One of the examples mentioned at the November 13 workshop was the joint venture between Statoil, Norway’s state-owned oil company, and the Norwegian independent power producer Scatec Solar to build a 162-megawatt solar power plant in Rio Grande do Norte.

“In Norway, we’re building more and more micro-grids for solar power. We aren’t building large solar power plants because of our relative lack of solar radiation. It’s much better to build huge plants in Brazil, like the Statoil-Scatec venture in Rio Grande do Norte. But we’re an energy nation, and we have accumulated significant know-how in renewables, including solar,” said Morten Dæhlen, Dean of the University of Oslo’s School of Mathematics & Natural Sciences. 

In addition to highlighting the two countries’ complementarity in both research and energy sources, the researchers who attended the workshop also stressed the importance of solar energy to modernization of the electricity industry.
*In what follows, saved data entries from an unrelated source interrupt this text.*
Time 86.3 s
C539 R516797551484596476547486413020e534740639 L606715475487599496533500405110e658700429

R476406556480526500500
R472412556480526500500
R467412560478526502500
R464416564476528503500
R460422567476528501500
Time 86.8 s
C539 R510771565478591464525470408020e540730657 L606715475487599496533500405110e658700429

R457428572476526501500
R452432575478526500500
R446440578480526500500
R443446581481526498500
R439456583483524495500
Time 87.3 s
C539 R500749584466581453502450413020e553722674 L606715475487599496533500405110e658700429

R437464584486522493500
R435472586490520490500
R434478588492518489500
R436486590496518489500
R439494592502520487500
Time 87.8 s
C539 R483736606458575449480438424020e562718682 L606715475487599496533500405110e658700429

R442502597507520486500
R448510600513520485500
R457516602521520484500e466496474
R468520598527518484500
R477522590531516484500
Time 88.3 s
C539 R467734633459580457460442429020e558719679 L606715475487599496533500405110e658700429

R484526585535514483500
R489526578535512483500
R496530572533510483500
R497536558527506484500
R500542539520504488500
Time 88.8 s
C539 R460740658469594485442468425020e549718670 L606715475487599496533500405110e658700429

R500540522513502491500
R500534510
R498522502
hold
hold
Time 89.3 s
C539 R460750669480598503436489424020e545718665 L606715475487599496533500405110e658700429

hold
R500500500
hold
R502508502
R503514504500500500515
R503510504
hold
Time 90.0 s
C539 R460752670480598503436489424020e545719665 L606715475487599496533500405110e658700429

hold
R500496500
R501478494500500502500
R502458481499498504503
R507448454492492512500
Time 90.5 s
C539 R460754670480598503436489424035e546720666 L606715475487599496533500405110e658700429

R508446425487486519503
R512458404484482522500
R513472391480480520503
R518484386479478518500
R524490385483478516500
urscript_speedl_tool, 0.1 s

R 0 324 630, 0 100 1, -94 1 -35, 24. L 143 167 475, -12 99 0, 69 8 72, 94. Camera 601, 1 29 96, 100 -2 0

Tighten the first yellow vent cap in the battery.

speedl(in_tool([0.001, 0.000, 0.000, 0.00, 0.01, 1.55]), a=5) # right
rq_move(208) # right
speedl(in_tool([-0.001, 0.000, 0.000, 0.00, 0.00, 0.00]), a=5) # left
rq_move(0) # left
“We’re accelerating the introduction of intelligent power grids. Brazil’s electricity system is still load-based, but with solar power and distributed generation [when a home generates surplus solar power and distributes it to neighbors, for example] the system can have loads that are also generators. The problem is that most of the utilities’ equipment can handle power flows only in one direction. If you switched direction at certain times of day, the grid would break down,” said Fernando Pinhabel Marafão, a professor at São Paulo State University (UNESP) in Sorocaba, São Paulo State.

According to Marafão, Brazil is not yet prepared for mass use of photovoltaic energy systems, although research in this field has made strides.

“We need to automate and install more advanced network equipment, as well as smart meters, sensors and reclosers. If distributed generation is to work, the entire electricity industry needs to be reviewed,” said Marafão, who has led a research project on smart grids in partnership with the Norwegian University of Science & Technology (NTNU) since June 2017. 

According to Dæhlen, only digitization of power generation and distribution driven by solar and smart grids will enable the world to achieve UN Sustainable Development Goal no. 7, on affordable and clean energy for all.

“We face many challenges,” Dæhlen said. “Only one of the 17 SDGs refers directly to energy, but achieving all the others also requires sustainable energy.”